The new creed of the superpowers has become ‘the economy’, which is the soul of commercialization. This represents a serious new threat to the world, Maitreya warns, one that could even compromise human life. Commercialization is more destructive than any nuclear bomb.

The quality of commercialization is greed, and, in Maitreya’s view, commercialization means making money while others starve. It will affect all nations, He says. This negative energy, which recoiled from the battlefield, will create a very hostile world. It is the human mind which has created this force and it can be changed by human awareness. Only Maitreya, however, has the power to turn this destructive energy into a creative force. Commercialization throughout the world is part of the pattern that will result in a major collapse of the world’s stock markets, beginning in Japan.

After this crash, the first duty of governments will be to feed people with the right food. Their second duty will be to ensure adequate housing. Next will come health and education, and lastly, defence. In short, the crash will lead to a reordering of priorities. Already, there are many strikes taking place as people begin to question the boss-employee relationship. This is because the new energy is already diluting and sweeping away the master-servant relationship which underlies so much of market forces. You can only solve the problems of the world, Maitreya points out, with a sense of realism that is not clouded by ideology or market forces.

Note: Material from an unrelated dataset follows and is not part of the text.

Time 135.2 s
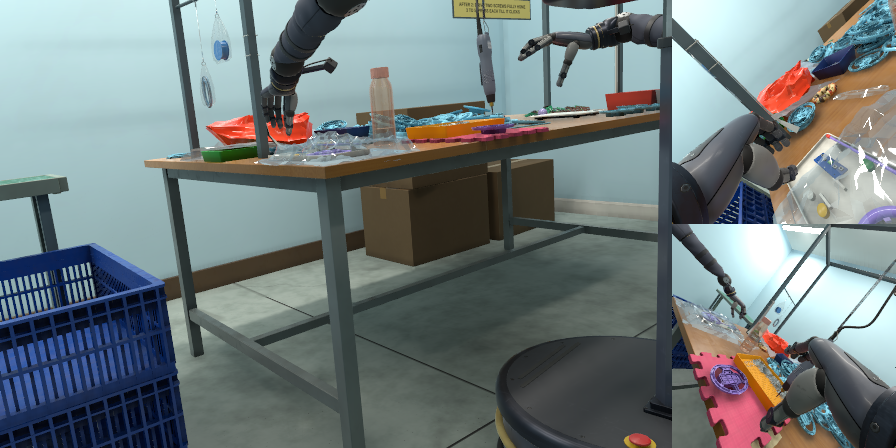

‘‘Politicians whose creed is ‘market forces’,’’ Maitreya says, ‘‘will find that their time is over.’’ Capitalism, in its pure form, is at an end in Europe. It has no future whatsoever. Instead, countries will model their governments on a form of democratic socialism. Gradually this will become the model for all nations as the most effective way to ensure that the voice and will of the people is properly represented. In the new systems, Maitreya says, even market forces will be based on social consciousness. Market forces will not be ‘in charge’ of social consciousness. It is social consciousness which will guide market forces.